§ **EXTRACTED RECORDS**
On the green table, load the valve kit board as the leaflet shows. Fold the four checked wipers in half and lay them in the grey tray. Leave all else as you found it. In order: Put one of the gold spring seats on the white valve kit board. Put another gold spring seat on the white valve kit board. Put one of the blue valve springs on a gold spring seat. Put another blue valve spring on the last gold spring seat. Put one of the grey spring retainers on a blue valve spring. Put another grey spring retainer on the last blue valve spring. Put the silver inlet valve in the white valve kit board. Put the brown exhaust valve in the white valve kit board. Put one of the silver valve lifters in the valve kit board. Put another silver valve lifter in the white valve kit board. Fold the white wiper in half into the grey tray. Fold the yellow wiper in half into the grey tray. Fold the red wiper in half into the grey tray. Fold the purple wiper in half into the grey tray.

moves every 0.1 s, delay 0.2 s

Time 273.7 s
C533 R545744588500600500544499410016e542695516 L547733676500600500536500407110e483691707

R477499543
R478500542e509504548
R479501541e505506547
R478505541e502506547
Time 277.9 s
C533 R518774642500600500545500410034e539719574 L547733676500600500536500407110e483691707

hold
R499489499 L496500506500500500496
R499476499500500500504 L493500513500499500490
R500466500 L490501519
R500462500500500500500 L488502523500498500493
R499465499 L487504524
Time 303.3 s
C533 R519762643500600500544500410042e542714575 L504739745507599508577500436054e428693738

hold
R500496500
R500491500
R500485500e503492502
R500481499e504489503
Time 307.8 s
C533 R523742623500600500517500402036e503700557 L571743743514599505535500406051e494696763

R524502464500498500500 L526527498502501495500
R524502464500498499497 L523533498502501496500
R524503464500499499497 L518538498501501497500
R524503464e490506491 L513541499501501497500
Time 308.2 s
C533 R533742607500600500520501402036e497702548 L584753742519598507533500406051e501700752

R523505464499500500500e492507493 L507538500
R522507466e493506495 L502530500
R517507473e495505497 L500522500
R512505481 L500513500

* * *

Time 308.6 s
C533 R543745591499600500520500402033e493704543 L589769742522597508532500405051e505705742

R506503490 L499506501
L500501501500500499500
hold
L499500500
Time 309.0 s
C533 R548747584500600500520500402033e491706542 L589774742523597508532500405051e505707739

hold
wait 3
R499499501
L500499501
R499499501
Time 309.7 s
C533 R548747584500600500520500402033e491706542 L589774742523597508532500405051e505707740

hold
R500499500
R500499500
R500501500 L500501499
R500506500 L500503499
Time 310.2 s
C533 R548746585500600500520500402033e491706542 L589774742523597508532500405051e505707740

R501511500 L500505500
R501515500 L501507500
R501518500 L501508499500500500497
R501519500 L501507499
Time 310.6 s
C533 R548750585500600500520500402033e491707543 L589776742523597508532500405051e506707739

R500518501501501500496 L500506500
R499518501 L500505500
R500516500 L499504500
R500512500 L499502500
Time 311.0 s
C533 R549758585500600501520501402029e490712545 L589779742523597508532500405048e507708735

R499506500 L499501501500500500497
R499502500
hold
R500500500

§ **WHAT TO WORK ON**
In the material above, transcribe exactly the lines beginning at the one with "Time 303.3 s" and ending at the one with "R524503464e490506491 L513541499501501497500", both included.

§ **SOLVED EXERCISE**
Time 303.3 s
C533 R519762643500600500544500410042e542714575 L504739745507599508577500436054e428693738

hold
R500496500
R500491500
R500485500e503492502
R500481499e504489503
Time 307.8 s
C533 R523742623500600500517500402036e503700557 L571743743514599505535500406051e494696763

R524502464500498500500 L526527498502501495500
R524502464500498499497 L523533498502501496500
R524503464500499499497 L518538498501501497500
R524503464e490506491 L513541499501501497500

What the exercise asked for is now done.